D’cafnaet’d pushed his way forward and tossed derisive looks at all who passed. The others followed, trying to look somewhere between scared and brave, as befit their role in this charade. None of the riff raff on the outskirts of the Drow Invasion force’s camp bothered to stop them, deference to a real Drow mixing with indifference to anything more than their next meal.
That all stopped when they reached a checkpoint, where the camp’s perimeter bounded those within its protection from those who merely hoped to snatch up some of the glory and some of the spoils. The drow in charge stepped forward, put up a hand to stop the intruders, and simply asked, “Where are you taking these… things?”
D’cafnaet’d leveled his eyes at the other drow. He held up a fist and dangled a medallion at arms’ reach. The symbol of his house caught the light and glimmered. “I have business in the camp, and you will let me pass.” He did.
Deeper in, the camp was bustling with the activity required to maintain anything as large as it had become. Slaves of one species or another moved from place to place, shuttling messages and supplies. A few drow meandered through the crowds, overseeing.
They found their way to the large square tent in the center of the camp, and circled around its perimeter to the guardhouse. Again the medallion came out, but this guard wanted more. “What news do you bring for General Pep’Ci?”

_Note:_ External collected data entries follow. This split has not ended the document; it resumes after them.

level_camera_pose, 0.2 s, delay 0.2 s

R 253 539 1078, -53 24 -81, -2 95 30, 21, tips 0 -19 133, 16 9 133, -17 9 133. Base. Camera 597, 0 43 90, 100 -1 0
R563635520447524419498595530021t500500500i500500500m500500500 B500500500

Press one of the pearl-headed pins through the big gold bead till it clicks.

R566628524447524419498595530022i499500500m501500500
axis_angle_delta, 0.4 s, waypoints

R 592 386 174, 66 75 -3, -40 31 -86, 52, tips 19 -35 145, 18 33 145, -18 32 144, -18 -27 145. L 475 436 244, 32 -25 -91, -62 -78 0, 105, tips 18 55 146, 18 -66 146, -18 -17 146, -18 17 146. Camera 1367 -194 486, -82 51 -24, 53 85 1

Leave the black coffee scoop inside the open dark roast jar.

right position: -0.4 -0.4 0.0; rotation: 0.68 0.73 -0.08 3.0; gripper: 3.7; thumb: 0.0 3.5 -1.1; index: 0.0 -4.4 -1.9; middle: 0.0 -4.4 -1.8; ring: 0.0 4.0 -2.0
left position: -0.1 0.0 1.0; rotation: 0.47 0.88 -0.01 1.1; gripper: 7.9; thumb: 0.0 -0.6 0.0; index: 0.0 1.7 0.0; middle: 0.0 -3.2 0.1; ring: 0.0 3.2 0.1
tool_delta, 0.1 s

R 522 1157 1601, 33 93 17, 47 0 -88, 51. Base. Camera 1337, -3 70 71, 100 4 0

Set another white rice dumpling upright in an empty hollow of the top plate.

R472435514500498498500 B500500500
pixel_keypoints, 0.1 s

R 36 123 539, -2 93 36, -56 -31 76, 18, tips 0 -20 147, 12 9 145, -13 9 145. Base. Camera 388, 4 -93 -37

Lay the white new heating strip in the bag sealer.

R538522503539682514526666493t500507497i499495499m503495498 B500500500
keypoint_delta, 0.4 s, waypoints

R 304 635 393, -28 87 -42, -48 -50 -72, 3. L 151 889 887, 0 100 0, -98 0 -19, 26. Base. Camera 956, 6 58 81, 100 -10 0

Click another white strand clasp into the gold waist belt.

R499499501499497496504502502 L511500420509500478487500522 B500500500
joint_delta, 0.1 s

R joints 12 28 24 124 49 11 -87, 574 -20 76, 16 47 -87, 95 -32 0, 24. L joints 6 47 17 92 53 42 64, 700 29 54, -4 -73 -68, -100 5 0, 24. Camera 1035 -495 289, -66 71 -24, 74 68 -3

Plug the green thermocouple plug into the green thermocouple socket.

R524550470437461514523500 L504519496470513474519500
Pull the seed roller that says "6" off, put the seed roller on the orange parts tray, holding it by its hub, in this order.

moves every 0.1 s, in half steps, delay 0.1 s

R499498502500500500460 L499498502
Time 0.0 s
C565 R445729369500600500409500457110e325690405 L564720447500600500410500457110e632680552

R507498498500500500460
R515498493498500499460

Lady Ronstien fell on her knees, “We come to offer terms of surrender to your lord; we offer information on the other towns’ troop movements in return for an acceptance of a peaceful supplication from our fair city.” The guard smiled, stepped aside, and waved them through.
Another Drow stepped out of the tent as they approached. He smirked at them, then passed by on his way to the guardhouse. When he stopped to chat with the guards D’cafnaet’d motioned the others behind a cart, out of view, and then around to the side of the tent. Waltzing in the front door wouldn’t have been D’cafnaet’d’s style; he’d rather slice the side of the tent open and sneak in that way.
But when they did they saw a tent empty save for a large golden statue and a figure slumped over a dark wooden desk. Still unseen, D’cafnaet’d crept over to the figure, moved in behind him, and…
It wasn’t Pep’Ci. It was a decoy; a skeletal figure posed in place. Under his head was a note:
My dear brother,
I commend your skill at invading my camp, but I am quite sure you will have less luck getting back out again.
PS I hope you like the Runes I’ve inscribed for you.
An explosion sounded outside, and then another. The floor shook, and the walls shuddered. Then the statue roared as the gold peeled away, falling in expensive flakes onto the floor as the Hydra squirmed its way free of its cage.
Kynun ran forward to take point. Lady Ronstien’s prayers fell into the cacophony of explosions, but as they did the hydra felt his strength falling away, too. "Run!” Kynun shouted, “There is no use wasting time fighting this beast when an army awaits outside; we should pit the two against each other as we make our escape!” Montiago did not hesitate to make his way to the open flap of the tent, and what he saw outside made running seem an even better idea: the huge columns supporting the vast chamber’s ceiling were glowing red with magic sigils, rock spewing forth as each sigil drew light from around it and detonated.
The hydra followed as they ran, catching D’cafnaet’d once, twice, and again, each strike a bite from each of the beast’s three heads. But Lady Ronstien’s prayer had sapped the hydra’s strength, and the distraction caused by Kynun’s flying sword made each blow a glancing one. The important part would be getting out alive, and the beast at their back made them run no faster. Indeed, D’cafnaet’d and Kynun made a dance of the chase, taking the blows and returning them with stronger ones, all the while dodging the cave itself as the edifice collapsed around them. When the hydra lost a head– and Montiago seared the wound with a fireball– it made little difference. When the beast fell, the chase became only a race against time and gravity. When they tumbled out into the ancillary chamber they had been in a few hours before, the path behind filled and still filling with rubble and dead men, they knew there would be no invasion, but their chances of making it out alive still seemed sketchy at best: dust clouds were still billowing around them, and the crash and clatter of collapse still echoed off the dark stone in every direction.
But D’cafnaet’d was too busy cursing himself to care: Pep’Ci had known exactly how to play his brother. D’cafnaet’d could not let it happen again.